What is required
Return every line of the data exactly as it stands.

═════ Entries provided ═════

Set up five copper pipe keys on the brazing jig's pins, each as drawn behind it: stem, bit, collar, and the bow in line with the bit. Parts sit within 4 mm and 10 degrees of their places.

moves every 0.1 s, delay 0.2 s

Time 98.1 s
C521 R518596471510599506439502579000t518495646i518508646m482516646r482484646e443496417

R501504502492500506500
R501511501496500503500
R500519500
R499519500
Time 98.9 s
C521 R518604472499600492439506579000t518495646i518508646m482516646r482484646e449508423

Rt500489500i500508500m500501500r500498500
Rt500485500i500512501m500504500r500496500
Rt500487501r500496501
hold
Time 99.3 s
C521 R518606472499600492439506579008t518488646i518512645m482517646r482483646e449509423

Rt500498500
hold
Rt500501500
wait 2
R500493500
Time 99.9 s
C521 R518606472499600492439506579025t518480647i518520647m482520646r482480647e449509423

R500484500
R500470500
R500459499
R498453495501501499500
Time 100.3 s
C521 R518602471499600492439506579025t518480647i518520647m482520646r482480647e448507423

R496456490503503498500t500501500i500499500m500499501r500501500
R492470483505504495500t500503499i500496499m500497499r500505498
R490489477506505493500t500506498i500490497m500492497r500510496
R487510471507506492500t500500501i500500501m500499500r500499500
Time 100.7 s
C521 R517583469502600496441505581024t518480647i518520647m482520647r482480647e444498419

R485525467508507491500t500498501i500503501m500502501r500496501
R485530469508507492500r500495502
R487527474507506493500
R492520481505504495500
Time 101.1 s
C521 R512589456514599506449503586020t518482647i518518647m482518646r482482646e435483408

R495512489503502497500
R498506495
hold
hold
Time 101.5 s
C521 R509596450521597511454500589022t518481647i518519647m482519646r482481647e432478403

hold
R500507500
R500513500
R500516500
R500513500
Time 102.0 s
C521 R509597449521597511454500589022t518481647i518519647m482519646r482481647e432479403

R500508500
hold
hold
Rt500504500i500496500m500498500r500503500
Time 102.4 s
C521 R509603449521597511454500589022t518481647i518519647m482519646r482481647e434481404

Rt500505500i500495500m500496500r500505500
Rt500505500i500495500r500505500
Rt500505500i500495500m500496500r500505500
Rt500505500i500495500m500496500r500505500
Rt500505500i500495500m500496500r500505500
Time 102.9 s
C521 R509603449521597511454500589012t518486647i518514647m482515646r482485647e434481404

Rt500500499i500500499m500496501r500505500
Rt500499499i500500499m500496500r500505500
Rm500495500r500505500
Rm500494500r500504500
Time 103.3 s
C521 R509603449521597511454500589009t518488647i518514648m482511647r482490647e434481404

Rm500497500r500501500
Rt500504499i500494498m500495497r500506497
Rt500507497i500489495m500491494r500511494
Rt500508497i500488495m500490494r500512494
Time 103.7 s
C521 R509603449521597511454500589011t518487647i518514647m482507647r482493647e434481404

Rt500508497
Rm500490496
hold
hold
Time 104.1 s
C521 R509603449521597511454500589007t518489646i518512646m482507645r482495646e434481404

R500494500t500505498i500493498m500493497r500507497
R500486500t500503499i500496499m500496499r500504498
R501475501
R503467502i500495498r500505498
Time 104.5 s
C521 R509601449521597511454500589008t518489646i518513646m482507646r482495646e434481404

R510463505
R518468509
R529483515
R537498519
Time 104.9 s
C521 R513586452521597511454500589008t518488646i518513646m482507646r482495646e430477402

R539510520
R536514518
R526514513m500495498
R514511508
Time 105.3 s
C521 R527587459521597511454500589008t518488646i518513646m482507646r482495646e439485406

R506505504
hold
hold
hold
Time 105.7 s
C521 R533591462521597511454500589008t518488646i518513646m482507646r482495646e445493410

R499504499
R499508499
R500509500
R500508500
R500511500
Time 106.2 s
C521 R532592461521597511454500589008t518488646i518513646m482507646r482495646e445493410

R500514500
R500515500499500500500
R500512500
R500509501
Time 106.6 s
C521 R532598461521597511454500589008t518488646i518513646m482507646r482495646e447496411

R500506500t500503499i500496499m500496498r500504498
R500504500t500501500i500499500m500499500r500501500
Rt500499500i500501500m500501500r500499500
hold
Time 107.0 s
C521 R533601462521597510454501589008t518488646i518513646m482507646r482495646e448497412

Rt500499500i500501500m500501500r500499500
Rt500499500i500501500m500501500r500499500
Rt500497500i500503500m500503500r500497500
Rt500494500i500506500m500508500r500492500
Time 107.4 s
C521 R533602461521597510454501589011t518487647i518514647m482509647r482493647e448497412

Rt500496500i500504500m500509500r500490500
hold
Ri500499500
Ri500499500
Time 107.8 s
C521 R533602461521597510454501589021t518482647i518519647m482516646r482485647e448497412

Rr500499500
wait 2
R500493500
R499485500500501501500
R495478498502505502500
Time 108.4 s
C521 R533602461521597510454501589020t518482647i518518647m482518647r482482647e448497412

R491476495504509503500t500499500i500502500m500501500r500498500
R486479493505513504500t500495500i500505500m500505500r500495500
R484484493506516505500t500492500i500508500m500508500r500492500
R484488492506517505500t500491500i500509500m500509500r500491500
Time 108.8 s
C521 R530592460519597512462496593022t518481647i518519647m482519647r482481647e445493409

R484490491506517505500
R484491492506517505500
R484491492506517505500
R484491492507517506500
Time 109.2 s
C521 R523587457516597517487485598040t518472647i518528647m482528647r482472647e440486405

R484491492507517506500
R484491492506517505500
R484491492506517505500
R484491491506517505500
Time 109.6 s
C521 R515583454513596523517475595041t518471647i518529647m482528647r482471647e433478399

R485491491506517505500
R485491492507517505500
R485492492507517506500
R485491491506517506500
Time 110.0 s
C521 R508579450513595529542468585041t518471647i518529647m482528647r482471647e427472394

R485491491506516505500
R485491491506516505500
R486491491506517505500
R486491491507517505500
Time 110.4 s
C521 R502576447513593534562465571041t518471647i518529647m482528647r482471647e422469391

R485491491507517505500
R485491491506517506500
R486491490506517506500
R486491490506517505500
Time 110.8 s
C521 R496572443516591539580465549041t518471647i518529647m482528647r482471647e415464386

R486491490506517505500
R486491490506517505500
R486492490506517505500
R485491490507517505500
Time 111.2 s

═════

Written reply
Set up five copper pipe keys on the brazing jig's pins, each as drawn behind it: stem, bit, collar, and the bow in line with the bit. Parts sit within 4 mm and 10 degrees of their places.

moves every 0.1 s, delay 0.2 s

Time 98.1 s
C521 R518596471510599506439502579000t518495646i518508646m482516646r482484646e443496417

R501504502492500506500
R501511501496500503500
R500519500
R499519500
Time 98.9 s
C521 R518604472499600492439506579000t518495646i518508646m482516646r482484646e449508423

Rt500489500i500508500m500501500r500498500
Rt500485500i500512501m500504500r500496500
Rt500487501r500496501
hold
Time 99.3 s
C521 R518606472499600492439506579008t518488646i518512645m482517646r482483646e449509423

Rt500498500
hold
Rt500501500
wait 2
R500493500
Time 99.9 s
C521 R518606472499600492439506579025t518480647i518520647m482520646r482480647e449509423

R500484500
R500470500
R500459499
R498453495501501499500
Time 100.3 s
C521 R518602471499600492439506579025t518480647i518520647m482520646r482480647e448507423

R496456490503503498500t500501500i500499500m500499501r500501500
R492470483505504495500t500503499i500496499m500497499r500505498
R490489477506505493500t500506498i500490497m500492497r500510496
R487510471507506492500t500500501i500500501m500499500r500499500
Time 100.7 s
C521 R517583469502600496441505581024t518480647i518520647m482520647r482480647e444498419

R485525467508507491500t500498501i500503501m500502501r500496501
R485530469508507492500r500495502
R487527474507506493500
R492520481505504495500
Time 101.1 s
C521 R512589456514599506449503586020t518482647i518518647m482518646r482482646e435483408

R495512489503502497500
R498506495
hold
hold
Time 101.5 s
C521 R509596450521597511454500589022t518481647i518519647m482519646r482481647e432478403

hold
R500507500
R500513500
R500516500
R500513500
Time 102.0 s
C521 R509597449521597511454500589022t518481647i518519647m482519646r482481647e432479403

R500508500
hold
hold
Rt500504500i500496500m500498500r500503500
Time 102.4 s
C521 R509603449521597511454500589022t518481647i518519647m482519646r482481647e434481404

Rt500505500i500495500m500496500r500505500
Rt500505500i500495500r500505500
Rt500505500i500495500m500496500r500505500
Rt500505500i500495500m500496500r500505500
Rt500505500i500495500m500496500r500505500
Time 102.9 s
C521 R509603449521597511454500589012t518486647i518514647m482515646r482485647e434481404

Rt500500499i500500499m500496501r500505500
Rt500499499i500500499m500496500r500505500
Rm500495500r500505500
Rm500494500r500504500
Time 103.3 s
C521 R509603449521597511454500589009t518488647i518514648m482511647r482490647e434481404

Rm500497500r500501500
Rt500504499i500494498m500495497r500506497
Rt500507497i500489495m500491494r500511494
Rt500508497i500488495m500490494r500512494
Time 103.7 s
C521 R509603449521597511454500589011t518487647i518514647m482507647r482493647e434481404

Rt500508497
Rm500490496
hold
hold
Time 104.1 s
C521 R509603449521597511454500589007t518489646i518512646m482507645r482495646e434481404

R500494500t500505498i500493498m500493497r500507497
R500486500t500503499i500496499m500496499r500504498
R501475501
R503467502i500495498r500505498
Time 104.5 s
C521 R509601449521597511454500589008t518489646i518513646m482507646r482495646e434481404

R510463505
R518468509
R529483515
R537498519
Time 104.9 s
C521 R513586452521597511454500589008t518488646i518513646m482507646r482495646e430477402

R539510520
R536514518
R526514513m500495498
R514511508
Time 105.3 s
C521 R527587459521597511454500589008t518488646i518513646m482507646r482495646e439485406

R506505504
hold
hold
hold
Time 105.7 s
C521 R533591462521597511454500589008t518488646i518513646m482507646r482495646e445493410

R499504499
R499508499
R500509500
R500508500
R500511500
Time 106.2 s
C521 R532592461521597511454500589008t518488646i518513646m482507646r482495646e445493410

R500514500
R500515500499500500500
R500512500
R500509501
Time 106.6 s
C521 R532598461521597511454500589008t518488646i518513646m482507646r482495646e447496411

R500506500t500503499i500496499m500496498r500504498
R500504500t500501500i500499500m500499500r500501500
Rt500499500i500501500m500501500r500499500
hold
Time 107.0 s
C521 R533601462521597510454501589008t518488646i518513646m482507646r482495646e448497412

Rt500499500i500501500m500501500r500499500
Rt500499500i500501500m500501500r500499500
Rt500497500i500503500m500503500r500497500
Rt500494500i500506500m500508500r500492500
Time 107.4 s
C521 R533602461521597510454501589011t518487647i518514647m482509647r482493647e448497412

Rt500496500i500504500m500509500r500490500
hold
Ri500499500
Ri500499500
Time 107.8 s
C521 R533602461521597510454501589021t518482647i518519647m482516646r482485647e448497412

Rr500499500
wait 2
R500493500
R499485500500501501500
R495478498502505502500
Time 108.4 s
C521 R533602461521597510454501589020t518482647i518518647m482518647r482482647e448497412

R491476495504509503500t500499500i500502500m500501500r500498500
R486479493505513504500t500495500i500505500m500505500r500495500
R484484493506516505500t500492500i500508500m500508500r500492500
R484488492506517505500t500491500i500509500m500509500r500491500
Time 108.8 s
C521 R530592460519597512462496593022t518481647i518519647m482519647r482481647e445493409

R484490491506517505500
R484491492506517505500
R484491492506517505500
R484491492507517506500
Time 109.2 s
C521 R523587457516597517487485598040t518472647i518528647m482528647r482472647e440486405

R484491492507517506500
R484491492506517505500
R484491492506517505500
R484491491506517505500
Time 109.6 s
C521 R515583454513596523517475595041t518471647i518529647m482528647r482471647e433478399

R485491491506517505500
R485491492507517505500
R485492492507517506500
R485491491506517506500
Time 110.0 s
C521 R508579450513595529542468585041t518471647i518529647m482528647r482471647e427472394

R485491491506516505500
R485491491506516505500
R486491491506517505500
R486491491507517505500
Time 110.4 s
C521 R502576447513593534562465571041t518471647i518529647m482528647r482471647e422469391

R485491491507517505500
R485491491506517506500
R486491490506517506500
R486491490506517505500
Time 110.8 s
C521 R496572443516591539580465549041t518471647i518529647m482528647r482471647e415464386

R486491490506517505500
R486491490506517505500
R486492490506517505500
R485491490507517505500
Time 111.2 s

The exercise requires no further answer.